O demônio sentia o coração, murcho e sem amor, batendo forte no peito. A voz falhava, e ele tentava se afastar o máximo possível de seu tenebroso chefe.
-Explique-se, verme! Que se não lhe tiro a alma que te poupei!- O diabo se levantou, e começou a andar ferozmente até o demônio.
Sua verdadeira forma apareceu.
As roupas de grife se rasgaram, asas enormes se abriram, espalhando tudo o que vinha atrás e aos lados. Dentes pontiagudos, todos eles, amarelados. Garras afiadas como facas pontiagudas, que só a um toque, cortava tudo com o que deparasse.
-A menina foi muito boa ,senhor! Muito boa na vida!
Lúcifer gritou.
-Quer dizer que foi com meu rival? Não! Eu a quero! Você sabe da capacidade dela! Conversamos muito sobre isso! Preciso dela em minhas mãos!
-Não senhor, D... Ele não ficou com ela!- O demônio se segurou para não dizer a palavra “Deus”, pois quando dita no inferno, o que se podia acontecer era ter a alma absorvida, ou no caso dos demônios o corpo queimado, pelas fiscais de Lúcifer... Sim, elas...

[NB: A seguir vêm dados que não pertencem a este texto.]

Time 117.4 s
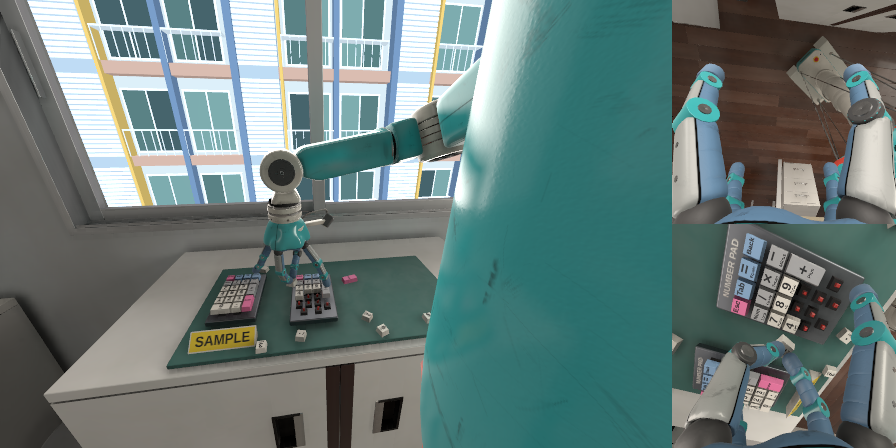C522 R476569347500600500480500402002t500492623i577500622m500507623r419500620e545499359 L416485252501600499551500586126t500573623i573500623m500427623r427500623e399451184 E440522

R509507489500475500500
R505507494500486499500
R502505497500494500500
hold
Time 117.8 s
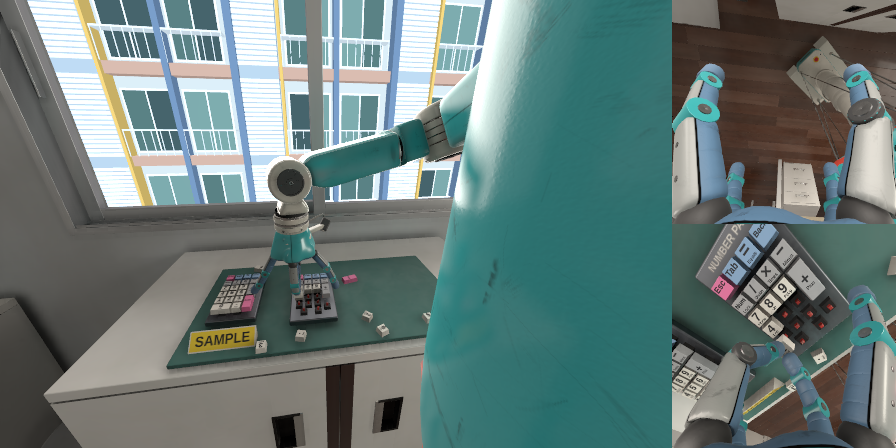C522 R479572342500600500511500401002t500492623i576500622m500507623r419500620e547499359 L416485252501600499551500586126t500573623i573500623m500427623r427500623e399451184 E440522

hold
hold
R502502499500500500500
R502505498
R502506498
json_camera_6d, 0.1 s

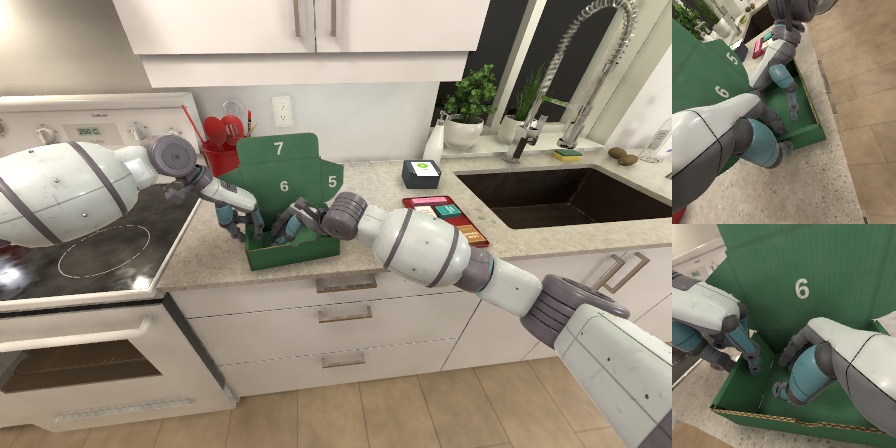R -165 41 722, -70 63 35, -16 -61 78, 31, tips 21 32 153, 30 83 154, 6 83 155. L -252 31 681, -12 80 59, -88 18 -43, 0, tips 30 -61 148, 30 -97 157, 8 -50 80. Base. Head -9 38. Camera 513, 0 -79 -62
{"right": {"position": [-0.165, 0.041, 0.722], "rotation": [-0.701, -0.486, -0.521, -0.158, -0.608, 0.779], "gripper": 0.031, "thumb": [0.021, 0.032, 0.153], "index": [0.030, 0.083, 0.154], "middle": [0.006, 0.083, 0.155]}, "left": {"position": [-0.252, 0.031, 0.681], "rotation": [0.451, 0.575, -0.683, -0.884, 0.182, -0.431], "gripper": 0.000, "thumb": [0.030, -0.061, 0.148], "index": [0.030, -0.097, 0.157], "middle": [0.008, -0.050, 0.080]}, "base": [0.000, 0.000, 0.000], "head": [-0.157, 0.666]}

-Então, o que? Ressuscitou? Voltou ao mundo? O QUE? – Lúcifer fitou, com os olhos vermelhos, o demônio.
O rosto do diabo já estava tão perto da face do outro, que o demônio podia sentir o bafo do chefe.
-Ela se escondeu... Na caverna... O senhor sabe... Não podemos ir até lá... Foi... Abençoado!- O demônio olhou para Satanás com o olhar quase desafiador. Tentava encontrar um modo de não ter que procurar a menina...
Mas depois...
- Ah!- Um grito de agonia.
O demônio caiu ao chão, um líquido preto saia do tórax dele...
Lúcifer havia usado suas garras.
- Morra! E vá com ela! Procure-a!
O demônio fez uma careta angustiada, e então, se dissolveu em pó.
“Morto foi o demônio causador, pobre não será sua procura.”